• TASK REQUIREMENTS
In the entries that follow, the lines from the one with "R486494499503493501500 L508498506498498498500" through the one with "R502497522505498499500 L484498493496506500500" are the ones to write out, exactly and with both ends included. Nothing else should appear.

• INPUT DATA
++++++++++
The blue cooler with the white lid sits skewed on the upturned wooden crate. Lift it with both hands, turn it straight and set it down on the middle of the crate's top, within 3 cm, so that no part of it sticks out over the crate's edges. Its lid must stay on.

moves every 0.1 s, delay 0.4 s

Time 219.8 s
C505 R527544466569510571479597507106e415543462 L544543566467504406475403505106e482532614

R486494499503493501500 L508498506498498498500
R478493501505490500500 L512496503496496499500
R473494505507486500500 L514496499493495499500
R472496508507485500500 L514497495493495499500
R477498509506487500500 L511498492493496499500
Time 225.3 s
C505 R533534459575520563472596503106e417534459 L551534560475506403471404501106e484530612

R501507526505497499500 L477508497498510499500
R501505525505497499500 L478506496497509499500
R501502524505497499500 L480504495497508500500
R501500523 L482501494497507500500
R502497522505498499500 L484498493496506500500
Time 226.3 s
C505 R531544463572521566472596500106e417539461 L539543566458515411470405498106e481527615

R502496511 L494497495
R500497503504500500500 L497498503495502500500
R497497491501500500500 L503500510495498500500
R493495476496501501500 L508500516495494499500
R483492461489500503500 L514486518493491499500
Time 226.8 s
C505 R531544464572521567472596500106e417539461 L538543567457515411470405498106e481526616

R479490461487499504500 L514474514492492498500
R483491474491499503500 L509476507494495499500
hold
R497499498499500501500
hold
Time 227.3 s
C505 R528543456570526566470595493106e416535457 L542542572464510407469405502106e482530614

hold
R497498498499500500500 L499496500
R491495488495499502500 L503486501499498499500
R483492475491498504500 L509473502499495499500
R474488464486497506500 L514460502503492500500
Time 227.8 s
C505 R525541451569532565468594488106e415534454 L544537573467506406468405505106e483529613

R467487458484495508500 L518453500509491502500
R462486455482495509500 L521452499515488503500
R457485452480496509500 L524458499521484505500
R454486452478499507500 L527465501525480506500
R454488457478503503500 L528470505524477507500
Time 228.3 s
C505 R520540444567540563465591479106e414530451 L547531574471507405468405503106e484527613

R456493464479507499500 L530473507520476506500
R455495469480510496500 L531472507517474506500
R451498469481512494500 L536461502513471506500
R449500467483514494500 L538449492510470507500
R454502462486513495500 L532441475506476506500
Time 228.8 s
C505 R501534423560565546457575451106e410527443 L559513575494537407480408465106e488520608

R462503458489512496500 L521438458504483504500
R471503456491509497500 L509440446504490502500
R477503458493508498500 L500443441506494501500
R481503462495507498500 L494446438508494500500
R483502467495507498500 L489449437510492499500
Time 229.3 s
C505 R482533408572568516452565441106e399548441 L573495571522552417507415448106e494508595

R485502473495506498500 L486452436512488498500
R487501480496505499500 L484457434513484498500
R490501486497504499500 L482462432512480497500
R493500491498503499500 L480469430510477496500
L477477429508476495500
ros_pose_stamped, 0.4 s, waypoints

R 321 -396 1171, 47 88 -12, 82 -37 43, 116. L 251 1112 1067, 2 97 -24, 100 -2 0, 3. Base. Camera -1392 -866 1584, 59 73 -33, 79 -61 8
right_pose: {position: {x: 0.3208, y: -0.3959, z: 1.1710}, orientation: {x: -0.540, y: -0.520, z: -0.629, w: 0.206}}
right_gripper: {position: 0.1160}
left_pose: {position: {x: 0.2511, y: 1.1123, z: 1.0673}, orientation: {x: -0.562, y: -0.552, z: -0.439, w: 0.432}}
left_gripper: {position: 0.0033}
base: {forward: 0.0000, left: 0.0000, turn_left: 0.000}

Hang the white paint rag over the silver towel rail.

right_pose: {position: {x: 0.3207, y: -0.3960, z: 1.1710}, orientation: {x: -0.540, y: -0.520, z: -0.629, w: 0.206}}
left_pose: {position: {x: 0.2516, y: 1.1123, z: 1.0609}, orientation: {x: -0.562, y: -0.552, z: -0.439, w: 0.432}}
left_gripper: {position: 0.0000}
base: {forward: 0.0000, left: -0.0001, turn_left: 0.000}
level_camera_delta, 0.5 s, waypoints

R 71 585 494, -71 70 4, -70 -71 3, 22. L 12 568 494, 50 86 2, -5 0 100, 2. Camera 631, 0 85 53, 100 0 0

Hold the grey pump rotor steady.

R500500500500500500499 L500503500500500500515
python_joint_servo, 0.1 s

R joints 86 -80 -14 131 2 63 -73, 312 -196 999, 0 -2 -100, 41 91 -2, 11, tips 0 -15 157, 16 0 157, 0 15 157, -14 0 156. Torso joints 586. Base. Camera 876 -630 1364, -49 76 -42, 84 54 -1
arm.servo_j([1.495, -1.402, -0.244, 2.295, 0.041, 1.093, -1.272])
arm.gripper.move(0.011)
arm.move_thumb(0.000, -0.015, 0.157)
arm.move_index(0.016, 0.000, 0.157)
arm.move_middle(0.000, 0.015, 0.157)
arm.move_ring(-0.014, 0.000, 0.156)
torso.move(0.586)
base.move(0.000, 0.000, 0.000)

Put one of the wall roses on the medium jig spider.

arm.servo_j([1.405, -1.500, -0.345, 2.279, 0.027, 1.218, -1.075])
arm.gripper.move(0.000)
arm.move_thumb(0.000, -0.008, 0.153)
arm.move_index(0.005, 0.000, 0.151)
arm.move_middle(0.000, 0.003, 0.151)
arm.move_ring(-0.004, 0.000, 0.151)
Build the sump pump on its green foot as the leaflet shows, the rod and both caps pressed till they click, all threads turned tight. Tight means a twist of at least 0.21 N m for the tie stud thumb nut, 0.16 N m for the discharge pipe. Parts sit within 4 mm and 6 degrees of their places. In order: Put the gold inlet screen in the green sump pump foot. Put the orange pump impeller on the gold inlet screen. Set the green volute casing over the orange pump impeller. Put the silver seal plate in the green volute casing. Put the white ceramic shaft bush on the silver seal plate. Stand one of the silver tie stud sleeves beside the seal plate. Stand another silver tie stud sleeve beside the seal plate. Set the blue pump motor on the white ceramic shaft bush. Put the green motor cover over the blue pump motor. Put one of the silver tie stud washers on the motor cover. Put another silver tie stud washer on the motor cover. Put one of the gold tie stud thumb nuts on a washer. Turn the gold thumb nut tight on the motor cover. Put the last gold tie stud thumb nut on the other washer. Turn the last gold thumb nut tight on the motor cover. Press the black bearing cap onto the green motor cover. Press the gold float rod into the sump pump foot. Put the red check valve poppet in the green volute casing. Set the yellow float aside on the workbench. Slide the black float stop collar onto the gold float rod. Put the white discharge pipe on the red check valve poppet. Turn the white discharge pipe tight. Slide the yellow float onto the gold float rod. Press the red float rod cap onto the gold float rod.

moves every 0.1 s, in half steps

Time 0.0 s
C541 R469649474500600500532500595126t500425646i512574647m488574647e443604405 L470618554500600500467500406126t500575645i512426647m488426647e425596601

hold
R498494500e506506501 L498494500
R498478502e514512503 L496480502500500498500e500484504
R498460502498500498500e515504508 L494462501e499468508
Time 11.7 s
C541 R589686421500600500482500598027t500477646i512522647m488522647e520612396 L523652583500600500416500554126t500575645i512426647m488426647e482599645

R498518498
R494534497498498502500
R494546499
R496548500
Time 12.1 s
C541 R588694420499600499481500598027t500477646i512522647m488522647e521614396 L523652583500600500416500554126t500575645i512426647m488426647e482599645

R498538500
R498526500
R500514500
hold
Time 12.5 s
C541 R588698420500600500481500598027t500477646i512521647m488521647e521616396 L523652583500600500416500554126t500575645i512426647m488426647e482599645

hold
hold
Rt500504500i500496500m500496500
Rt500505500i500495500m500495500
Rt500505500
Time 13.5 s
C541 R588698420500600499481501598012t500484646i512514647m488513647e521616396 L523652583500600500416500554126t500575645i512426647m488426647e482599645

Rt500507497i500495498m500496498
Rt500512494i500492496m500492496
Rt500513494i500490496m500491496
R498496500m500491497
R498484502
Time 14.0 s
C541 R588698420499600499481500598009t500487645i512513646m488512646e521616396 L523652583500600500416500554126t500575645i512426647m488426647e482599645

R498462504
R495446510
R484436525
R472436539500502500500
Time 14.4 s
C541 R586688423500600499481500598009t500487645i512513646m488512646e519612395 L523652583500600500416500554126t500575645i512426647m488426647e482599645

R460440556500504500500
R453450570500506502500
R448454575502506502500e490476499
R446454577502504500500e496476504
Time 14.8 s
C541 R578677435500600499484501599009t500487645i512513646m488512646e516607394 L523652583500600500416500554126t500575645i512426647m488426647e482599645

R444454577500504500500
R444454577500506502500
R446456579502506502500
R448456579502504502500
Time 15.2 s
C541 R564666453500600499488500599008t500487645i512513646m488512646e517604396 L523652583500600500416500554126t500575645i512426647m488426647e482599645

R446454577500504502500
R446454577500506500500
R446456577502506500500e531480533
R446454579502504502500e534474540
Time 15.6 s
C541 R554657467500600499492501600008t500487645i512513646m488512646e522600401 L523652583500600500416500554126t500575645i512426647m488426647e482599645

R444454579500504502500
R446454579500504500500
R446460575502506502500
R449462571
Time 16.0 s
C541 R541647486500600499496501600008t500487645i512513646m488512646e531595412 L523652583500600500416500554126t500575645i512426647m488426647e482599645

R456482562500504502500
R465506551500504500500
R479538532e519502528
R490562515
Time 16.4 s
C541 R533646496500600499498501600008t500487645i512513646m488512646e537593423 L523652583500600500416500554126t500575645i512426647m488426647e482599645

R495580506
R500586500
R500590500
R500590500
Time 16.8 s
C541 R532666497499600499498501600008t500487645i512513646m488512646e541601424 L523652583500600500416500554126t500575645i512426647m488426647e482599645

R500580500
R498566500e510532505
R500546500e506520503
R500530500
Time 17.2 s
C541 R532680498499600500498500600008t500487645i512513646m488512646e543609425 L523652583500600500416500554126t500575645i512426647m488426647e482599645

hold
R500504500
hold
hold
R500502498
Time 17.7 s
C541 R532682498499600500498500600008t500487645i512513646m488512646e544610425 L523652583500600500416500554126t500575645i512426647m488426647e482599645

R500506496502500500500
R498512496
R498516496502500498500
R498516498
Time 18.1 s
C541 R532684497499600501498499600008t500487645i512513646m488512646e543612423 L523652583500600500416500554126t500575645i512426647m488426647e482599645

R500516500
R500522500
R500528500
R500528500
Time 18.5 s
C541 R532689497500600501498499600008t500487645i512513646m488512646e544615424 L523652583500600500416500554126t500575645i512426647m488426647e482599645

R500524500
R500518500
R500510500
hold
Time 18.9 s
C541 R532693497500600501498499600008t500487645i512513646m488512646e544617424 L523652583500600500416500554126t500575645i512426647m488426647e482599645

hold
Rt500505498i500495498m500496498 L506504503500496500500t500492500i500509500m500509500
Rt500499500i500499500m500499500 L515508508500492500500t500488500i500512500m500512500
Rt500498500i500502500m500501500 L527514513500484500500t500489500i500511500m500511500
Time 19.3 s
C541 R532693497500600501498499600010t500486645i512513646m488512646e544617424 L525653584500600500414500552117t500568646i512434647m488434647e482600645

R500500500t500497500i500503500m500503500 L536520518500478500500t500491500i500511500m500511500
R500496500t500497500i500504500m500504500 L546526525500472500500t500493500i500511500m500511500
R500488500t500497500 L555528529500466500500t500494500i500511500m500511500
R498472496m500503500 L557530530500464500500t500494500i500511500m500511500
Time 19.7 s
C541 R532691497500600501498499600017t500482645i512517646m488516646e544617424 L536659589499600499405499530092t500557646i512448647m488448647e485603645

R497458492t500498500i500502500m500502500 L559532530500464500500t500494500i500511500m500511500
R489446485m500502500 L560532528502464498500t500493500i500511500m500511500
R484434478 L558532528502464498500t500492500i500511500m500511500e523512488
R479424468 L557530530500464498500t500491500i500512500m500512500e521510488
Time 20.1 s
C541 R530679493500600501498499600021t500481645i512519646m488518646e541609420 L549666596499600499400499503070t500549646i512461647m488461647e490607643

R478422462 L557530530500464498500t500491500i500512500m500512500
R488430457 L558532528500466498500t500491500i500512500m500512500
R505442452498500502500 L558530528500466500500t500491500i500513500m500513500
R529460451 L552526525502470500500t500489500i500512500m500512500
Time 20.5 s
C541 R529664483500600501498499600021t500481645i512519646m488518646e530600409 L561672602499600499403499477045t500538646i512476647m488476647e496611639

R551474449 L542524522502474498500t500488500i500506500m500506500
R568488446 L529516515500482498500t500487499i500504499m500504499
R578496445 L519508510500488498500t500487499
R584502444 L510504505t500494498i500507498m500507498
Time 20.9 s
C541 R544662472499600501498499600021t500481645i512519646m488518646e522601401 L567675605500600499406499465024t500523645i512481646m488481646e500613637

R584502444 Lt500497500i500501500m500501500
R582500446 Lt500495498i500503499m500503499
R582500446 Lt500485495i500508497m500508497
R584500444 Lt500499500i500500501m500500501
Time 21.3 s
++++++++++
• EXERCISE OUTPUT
R486494499503493501500 L508498506498498498500
R478493501505490500500 L512496503496496499500
R473494505507486500500 L514496499493495499500
R472496508507485500500 L514497495493495499500
R477498509506487500500 L511498492493496499500
Time 225.3 s
C505 R533534459575520563472596503106e417534459 L551534560475506403471404501106e484530612

R501507526505497499500 L477508497498510499500
R501505525505497499500 L478506496497509499500
R501502524505497499500 L480504495497508500500
R501500523 L482501494497507500500
R502497522505498499500 L484498493496506500500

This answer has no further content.